Later I made myself comfortable on the living room couch and did a spell of writing, putting that aside after about an hour to go on with reading A Lesson Before Dying, by Ernest J. Gaines. A friend of mine who has read all his books had told me she thinks he should be much better known than he is, and after only 46 pages I agreed with her wholeheartedly. – but that is a subject for another day.
Later, making up for getting up early, I took a nap, right in the middle of the day, right there on the couch. When I woke up, David and I read side by side and talked about what we were reading and had a few pretzels, and then I fixed supper for us, still in my robe.
After supper, David decided to out for a while, and I had the only modern part of my lazy day, reading e-mail, but when that was finished I went back to my book, finishing the last page – for real – just as David was walking in the front door.
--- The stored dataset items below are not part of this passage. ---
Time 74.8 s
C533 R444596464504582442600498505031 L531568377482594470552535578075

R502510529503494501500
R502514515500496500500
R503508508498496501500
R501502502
Okay, watching a movie on DVD is fairly modern, I guess, but the movie was the perfecting ending to my day of writing and reading. “Liberal Arts” has several bookstore scenes (two different bookstores, one in New York and one in Gambier, Ohio); all through the movie characters are reading and discussing books (one I recognized by its cover, although the title and author name were not spoken aloud or shown on screen); and quite a long sequence of the movie has two of the characters composing and handwriting letters on paper to each other, letters sent through the mail and drawn eagerly from envelopes to be read and re-read. The final bookstore scene in New York is rather a paean to books, as two characters sit on the floor between rows of shelves, books piled on the floor around them. It isn’t entirely a “bookshop movie,” but I’d definitely mention it in that context were I writing again of my best-beloved genre.
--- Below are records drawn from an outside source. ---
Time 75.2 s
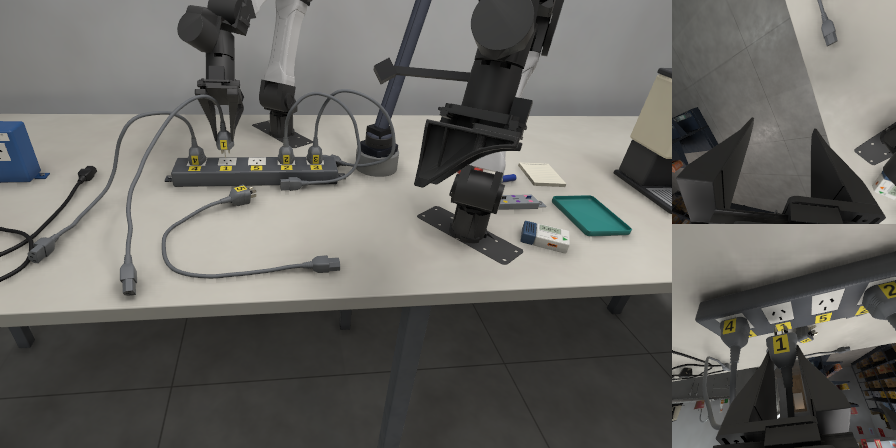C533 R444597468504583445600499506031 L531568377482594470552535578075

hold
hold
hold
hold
|Hazy orchard with fog beginning to thin|
It was still raining this morning -- the world white with mist and fog and sparkling with raindrops -- but we are not lazy today. The world is calling us out into it!
|More melting snow|
P.S. A note in French, handwritten inside a beautiful notecard featuring a photograph of a round barn, awaited me at the post office, along with two review copies of new books. I love the post office! I love real letters and real books!
P.P.S. The other exhibit, I found out online, is at the History Center in Traverse City, the place I will always, as long as I live, call the old library. We'll go there on our next trip to town.